Intern data scientists developing Covid-19 database
Data science interns from Africa's biggest data science school are using their skills to build a comprehensive database on the Covid-19 pandemic that will be available in the next week.
In a world where there is an abundance of data due to the virus, they believe that it is important for information to be centralised and easy to consume. Data scientists use science, maths and algorhythms to centralise extensive data.
Twenty-four-year-old Aphiwe Rasisemula is one of these students from Explore Data Science Academy who are working on the publicly available database.
"With this database we hope to give valuable insights, so that the government and those working so hard on the ground to try reduce the spread of this virus can make informed decisions based on the current statistics. We hope the database helps us understand this pandemic and ensure a successful fight in saving lives," he said.
Although the government has their own database, they believe this can be complementary and is the first created by young data scientists under the watchful eye of experienced scientists.
The database will be coming out in two stages. The first stage will have daily testing numbers, case numbers by country and province, and government countermeasure data, automated real-time updates.

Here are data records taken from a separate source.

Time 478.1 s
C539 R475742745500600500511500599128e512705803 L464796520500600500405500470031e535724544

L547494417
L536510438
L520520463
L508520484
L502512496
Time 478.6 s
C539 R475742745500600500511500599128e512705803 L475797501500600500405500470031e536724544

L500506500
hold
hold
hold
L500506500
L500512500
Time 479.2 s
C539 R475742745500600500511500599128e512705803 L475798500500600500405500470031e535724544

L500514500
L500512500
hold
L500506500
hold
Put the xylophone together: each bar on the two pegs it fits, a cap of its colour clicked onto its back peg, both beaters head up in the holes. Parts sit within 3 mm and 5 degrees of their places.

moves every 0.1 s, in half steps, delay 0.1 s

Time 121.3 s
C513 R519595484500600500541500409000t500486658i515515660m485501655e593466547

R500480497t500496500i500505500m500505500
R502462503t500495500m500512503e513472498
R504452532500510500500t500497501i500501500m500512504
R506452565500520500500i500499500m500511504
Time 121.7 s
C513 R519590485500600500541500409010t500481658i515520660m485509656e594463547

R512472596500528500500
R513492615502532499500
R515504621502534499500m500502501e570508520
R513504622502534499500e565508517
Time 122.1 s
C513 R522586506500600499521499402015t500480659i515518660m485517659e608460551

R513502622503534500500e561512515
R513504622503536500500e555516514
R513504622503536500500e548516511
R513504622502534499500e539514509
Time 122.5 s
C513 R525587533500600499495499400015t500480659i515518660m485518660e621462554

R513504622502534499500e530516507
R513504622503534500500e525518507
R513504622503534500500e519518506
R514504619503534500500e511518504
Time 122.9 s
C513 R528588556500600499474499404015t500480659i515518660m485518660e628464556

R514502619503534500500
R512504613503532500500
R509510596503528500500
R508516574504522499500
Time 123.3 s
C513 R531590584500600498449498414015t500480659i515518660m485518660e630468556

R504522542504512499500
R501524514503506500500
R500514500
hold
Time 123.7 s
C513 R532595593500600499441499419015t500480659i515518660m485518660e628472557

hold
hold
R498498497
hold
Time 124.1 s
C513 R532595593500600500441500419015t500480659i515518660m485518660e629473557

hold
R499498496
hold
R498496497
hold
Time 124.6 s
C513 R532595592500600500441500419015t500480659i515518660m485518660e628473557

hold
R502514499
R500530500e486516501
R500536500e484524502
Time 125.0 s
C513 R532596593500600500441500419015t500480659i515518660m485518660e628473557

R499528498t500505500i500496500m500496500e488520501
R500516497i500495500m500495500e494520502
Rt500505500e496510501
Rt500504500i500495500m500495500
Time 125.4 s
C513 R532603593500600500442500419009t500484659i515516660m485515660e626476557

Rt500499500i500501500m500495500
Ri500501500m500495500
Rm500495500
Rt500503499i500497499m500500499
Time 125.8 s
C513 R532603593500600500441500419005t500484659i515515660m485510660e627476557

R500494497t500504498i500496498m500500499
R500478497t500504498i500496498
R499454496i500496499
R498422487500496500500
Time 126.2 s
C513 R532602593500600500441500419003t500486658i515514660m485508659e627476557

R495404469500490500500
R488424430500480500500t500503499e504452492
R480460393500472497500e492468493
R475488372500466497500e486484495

The second stage will include patient-level-data meaning people will be able to know details such as the patients travel history, symptoms, age, gender. Hospital data will also be available including ICU beds that are available, patients on ventilators etc.
Rasisemula, who hails from Vosloorus in Ekurhuleni, said he joined the academy because he wants to be a part of the fourth industrial revolution.
"I joined Explore Data Science Academy because I realised the world is now in Fourth Industrial Revolution [mode]. Everything is run by computers and I had to be a part of it."Taking this journey towards becoming a data analyst was a transition from electrical engineering, which I was studying at the University of Johannesburg."
Co-founder of Explore Data Science Academy Shaun Dipnall said : “The aim is to centralise data coming from a host of available resources, all of which are useful in making beneficial analyses. These resources include data from GitHub, repositories such as the one from the University of Pretoria, the NICD and global data sources."NICD stands for National Institute for Communicable Diseases, while GitHub.com is a well-known platform for software development.